Boot and I have followed a similar ideological trajectory, even though we’re from different generations and no one would pay money to read my opinion about anything. We were both enthusiasts of military history as children and came to conservative politics by way of that historical perspective. We were both immersed in partisan Republican circles during our college years, and idolized Ronald Reagan for his optimism, idealism, and moral courage (even though I was born after Reagan left office). We both largely agreed with various conservative orthodoxies—an appreciation of the Constitutional order, limited and decentralized government, free trade, free enterprise, economic opportunity, individual rights, and equality under the law—but were uncomfortable with the ideological zealotry, conspiratorial thinking, and underhanded appeals to racists and nativists undertaken by figures like Barry Goldwater and Pat Buchanan. We were both dismayed to watch the Republican establishment capitulate as Trump stormed the GOP in 2016, monopolizing media publicity in a crowded primary field by making a litany of outrageous, insane, and counterfactual statements. We both supported Clinton in the general election and left the GOP behind in wake of the Trump phenomenon (I have him beat in this regard: he left the party after Trump won the presidency, while I left it after he became the Republican nominee) and joined the ranks of the politically unaffiliated; resented by two militantly-polarized tribes in a political climate that resembles the plot of Lord of the Flies on a national scale.
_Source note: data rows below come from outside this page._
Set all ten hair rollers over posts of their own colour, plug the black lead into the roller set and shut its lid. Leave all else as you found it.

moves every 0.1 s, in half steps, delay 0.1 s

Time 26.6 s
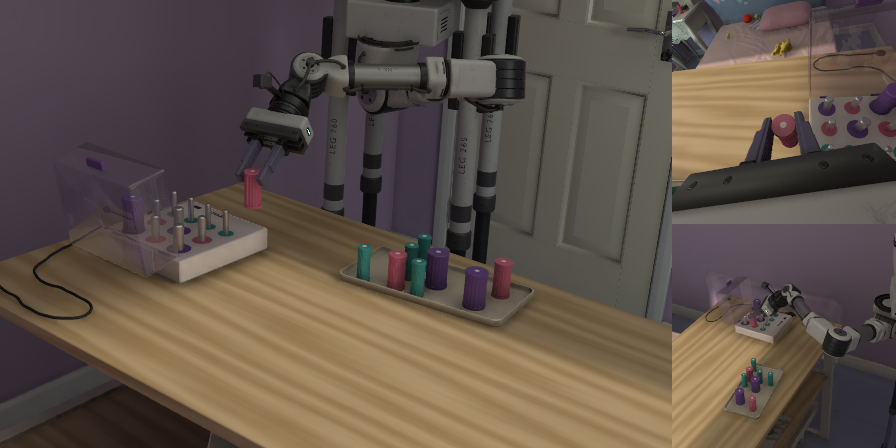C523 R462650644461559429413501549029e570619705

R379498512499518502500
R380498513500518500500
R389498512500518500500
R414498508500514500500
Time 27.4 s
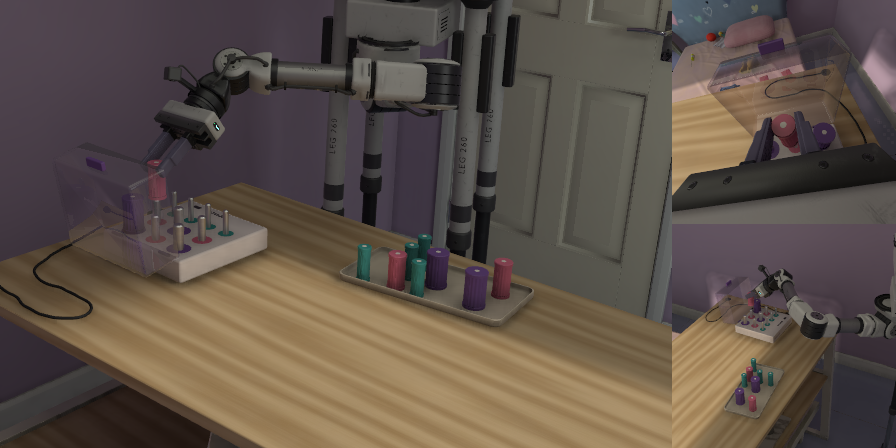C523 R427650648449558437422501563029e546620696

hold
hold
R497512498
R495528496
To be sure, we have differences. Boot was, and remains, far more hawkish than I; which I think is largely explainable by the fact that Boot is the child of Soviet emigrants and associates neoconservative foreign policy with the rollback of communism, the disintegration of the Soviet Empire, and the liberation of eastern Europe, while I came home from high school every day and turned on the news to hear of more American soldiers killed by roadside bombs in Iraq in service of unclear, idealistic, and practically unobtainable objectives. I don’t fault him for supporting the war (along with about 70% of the American public and both houses of Congress), but I think that even while he astutely finds precursors to Trumpism in the law-and-order segregationists of the 1960s, the John Birch Society, and the Know-Nothing movement of the nineteenth century, he underappreciates the extent to which divisions between the foreign policy establishment and the American electorate were exacerbated by the military interventions of the Bush and Obama administrations, and the credibility this division lent to Trump’s pitting of the red-blooded American interior against coastal elites with questionable interests.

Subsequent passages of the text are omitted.